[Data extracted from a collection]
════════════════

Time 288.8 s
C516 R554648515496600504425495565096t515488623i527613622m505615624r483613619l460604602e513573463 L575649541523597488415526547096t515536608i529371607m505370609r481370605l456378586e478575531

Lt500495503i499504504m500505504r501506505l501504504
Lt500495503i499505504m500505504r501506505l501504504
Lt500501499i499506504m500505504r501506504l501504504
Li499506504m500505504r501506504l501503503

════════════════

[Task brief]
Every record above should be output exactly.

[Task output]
Time 288.8 s
C516 R554648515496600504425495565096t515488623i527613622m505615624r483613619l460604602e513573463 L575649541523597488415526547096t515536608i529371607m505370609r481370605l456378586e478575531

Lt500495503i499504504m500505504r501506505l501504504
Lt500495503i499505504m500505504r501506505l501504504
Lt500501499i499506504m500505504r501506504l501504504
Li499506504m500505504r501506504l501503503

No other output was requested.